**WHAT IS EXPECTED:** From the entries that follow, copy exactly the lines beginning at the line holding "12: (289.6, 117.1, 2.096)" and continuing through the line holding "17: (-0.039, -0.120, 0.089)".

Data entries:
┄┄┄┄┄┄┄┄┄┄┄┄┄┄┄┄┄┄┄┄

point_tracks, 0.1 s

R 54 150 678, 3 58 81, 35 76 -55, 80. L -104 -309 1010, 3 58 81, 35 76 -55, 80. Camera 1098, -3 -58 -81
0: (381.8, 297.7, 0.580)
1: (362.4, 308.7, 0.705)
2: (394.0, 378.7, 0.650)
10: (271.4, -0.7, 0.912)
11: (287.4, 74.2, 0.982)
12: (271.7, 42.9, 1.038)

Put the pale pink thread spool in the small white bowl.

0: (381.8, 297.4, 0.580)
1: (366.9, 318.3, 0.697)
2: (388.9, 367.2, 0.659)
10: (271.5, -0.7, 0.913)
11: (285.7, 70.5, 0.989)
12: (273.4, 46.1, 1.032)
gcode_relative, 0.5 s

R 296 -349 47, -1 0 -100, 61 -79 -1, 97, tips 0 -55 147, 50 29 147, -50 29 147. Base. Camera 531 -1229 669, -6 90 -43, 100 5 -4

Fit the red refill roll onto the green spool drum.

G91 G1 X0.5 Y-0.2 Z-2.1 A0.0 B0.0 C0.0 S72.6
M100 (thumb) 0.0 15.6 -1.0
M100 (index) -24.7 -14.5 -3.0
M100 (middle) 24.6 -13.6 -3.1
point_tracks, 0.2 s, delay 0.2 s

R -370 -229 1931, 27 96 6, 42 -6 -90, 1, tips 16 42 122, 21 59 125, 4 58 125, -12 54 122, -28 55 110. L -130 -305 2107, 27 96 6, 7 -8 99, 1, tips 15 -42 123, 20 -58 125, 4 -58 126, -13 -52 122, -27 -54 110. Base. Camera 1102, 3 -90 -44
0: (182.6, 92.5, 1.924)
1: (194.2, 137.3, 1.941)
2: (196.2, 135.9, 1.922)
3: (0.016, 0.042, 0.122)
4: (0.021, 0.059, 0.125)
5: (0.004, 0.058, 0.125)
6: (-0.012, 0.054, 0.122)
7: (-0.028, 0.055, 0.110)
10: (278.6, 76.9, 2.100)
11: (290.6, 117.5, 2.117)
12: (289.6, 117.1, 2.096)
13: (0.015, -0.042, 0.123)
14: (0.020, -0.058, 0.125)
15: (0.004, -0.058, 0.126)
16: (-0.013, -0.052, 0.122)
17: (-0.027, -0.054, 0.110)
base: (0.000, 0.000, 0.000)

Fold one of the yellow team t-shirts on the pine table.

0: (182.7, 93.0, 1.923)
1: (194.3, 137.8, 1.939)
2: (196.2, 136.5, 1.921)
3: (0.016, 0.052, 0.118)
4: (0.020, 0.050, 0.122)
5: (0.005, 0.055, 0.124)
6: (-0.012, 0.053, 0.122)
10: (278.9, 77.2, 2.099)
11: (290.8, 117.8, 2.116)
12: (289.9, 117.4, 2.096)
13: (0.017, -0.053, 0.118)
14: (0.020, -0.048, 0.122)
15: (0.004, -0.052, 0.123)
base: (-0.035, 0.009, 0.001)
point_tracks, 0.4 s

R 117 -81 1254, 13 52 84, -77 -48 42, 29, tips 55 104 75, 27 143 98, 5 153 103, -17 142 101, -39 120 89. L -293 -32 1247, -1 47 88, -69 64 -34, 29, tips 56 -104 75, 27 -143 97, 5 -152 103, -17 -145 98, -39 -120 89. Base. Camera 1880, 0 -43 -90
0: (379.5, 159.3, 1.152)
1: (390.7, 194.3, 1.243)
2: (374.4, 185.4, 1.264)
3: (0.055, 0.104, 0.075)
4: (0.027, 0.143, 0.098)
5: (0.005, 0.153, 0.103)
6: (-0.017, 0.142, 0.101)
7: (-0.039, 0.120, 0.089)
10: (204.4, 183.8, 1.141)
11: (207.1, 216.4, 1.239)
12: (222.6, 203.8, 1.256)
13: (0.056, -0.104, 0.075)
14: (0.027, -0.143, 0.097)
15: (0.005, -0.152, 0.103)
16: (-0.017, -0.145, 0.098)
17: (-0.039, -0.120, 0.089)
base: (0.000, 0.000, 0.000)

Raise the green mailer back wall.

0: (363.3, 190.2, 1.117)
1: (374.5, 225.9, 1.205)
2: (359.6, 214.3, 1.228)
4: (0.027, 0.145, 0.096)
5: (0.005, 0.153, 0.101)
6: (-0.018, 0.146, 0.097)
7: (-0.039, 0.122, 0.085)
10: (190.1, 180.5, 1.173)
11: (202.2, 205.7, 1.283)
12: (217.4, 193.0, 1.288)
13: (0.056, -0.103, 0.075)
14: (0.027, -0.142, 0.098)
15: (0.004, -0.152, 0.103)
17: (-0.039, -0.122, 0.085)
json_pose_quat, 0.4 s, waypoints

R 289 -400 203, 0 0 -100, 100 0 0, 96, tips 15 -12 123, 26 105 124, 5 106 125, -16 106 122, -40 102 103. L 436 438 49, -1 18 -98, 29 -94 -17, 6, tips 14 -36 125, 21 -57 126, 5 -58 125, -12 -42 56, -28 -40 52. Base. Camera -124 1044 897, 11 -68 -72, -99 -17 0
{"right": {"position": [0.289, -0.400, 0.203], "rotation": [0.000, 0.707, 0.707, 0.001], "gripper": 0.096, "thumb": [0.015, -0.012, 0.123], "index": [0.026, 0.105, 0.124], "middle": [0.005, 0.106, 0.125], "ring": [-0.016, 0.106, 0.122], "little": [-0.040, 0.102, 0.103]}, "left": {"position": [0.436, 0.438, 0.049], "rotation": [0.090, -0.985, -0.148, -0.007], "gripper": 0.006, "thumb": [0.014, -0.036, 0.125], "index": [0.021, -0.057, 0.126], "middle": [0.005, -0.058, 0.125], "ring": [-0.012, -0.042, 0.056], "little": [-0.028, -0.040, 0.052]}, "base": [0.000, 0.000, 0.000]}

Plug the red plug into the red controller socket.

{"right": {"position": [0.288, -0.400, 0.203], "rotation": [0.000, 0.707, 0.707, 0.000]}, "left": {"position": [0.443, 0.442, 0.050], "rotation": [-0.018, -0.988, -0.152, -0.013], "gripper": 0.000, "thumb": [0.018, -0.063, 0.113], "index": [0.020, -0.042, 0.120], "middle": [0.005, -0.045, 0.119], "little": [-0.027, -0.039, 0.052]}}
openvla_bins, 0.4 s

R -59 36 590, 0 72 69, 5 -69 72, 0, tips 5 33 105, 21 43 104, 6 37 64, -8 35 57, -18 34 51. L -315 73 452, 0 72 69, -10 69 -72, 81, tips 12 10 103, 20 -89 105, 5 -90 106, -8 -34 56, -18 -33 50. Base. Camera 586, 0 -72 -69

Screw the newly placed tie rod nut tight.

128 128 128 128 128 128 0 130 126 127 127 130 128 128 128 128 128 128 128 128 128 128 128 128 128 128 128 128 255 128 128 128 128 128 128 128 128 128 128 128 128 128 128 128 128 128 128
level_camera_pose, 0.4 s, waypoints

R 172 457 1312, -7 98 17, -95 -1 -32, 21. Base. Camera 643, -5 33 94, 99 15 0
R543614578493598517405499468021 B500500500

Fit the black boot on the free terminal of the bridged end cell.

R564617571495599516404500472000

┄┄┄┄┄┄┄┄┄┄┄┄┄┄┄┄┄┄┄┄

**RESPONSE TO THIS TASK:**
12: (289.6, 117.1, 2.096)
13: (0.015, -0.042, 0.123)
14: (0.020, -0.058, 0.125)
15: (0.004, -0.058, 0.126)
16: (-0.013, -0.052, 0.122)
17: (-0.027, -0.054, 0.110)
base: (0.000, 0.000, 0.000)

Fold one of the yellow team t-shirts on the pine table.

0: (182.7, 93.0, 1.923)
1: (194.3, 137.8, 1.939)
2: (196.2, 136.5, 1.921)
3: (0.016, 0.052, 0.118)
4: (0.020, 0.050, 0.122)
5: (0.005, 0.055, 0.124)
6: (-0.012, 0.053, 0.122)
10: (278.9, 77.2, 2.099)
11: (290.8, 117.8, 2.116)
12: (289.9, 117.4, 2.096)
13: (0.017, -0.053, 0.118)
14: (0.020, -0.048, 0.122)
15: (0.004, -0.052, 0.123)
base: (-0.035, 0.009, 0.001)
point_tracks, 0.4 s

R 117 -81 1254, 13 52 84, -77 -48 42, 29, tips 55 104 75, 27 143 98, 5 153 103, -17 142 101, -39 120 89. L -293 -32 1247, -1 47 88, -69 64 -34, 29, tips 56 -104 75, 27 -143 97, 5 -152 103, -17 -145 98, -39 -120 89. Base. Camera 1880, 0 -43 -90
0: (379.5, 159.3, 1.152)
1: (390.7, 194.3, 1.243)
2: (374.4, 185.4, 1.264)
3: (0.055, 0.104, 0.075)
4: (0.027, 0.143, 0.098)
5: (0.005, 0.153, 0.103)
6: (-0.017, 0.142, 0.101)
7: (-0.039, 0.120, 0.089)
10: (204.4, 183.8, 1.141)
11: (207.1, 216.4, 1.239)
12: (222.6, 203.8, 1.256)
13: (0.056, -0.104, 0.075)
14: (0.027, -0.143, 0.097)
15: (0.005, -0.152, 0.103)
16: (-0.017, -0.145, 0.098)
17: (-0.039, -0.120, 0.089)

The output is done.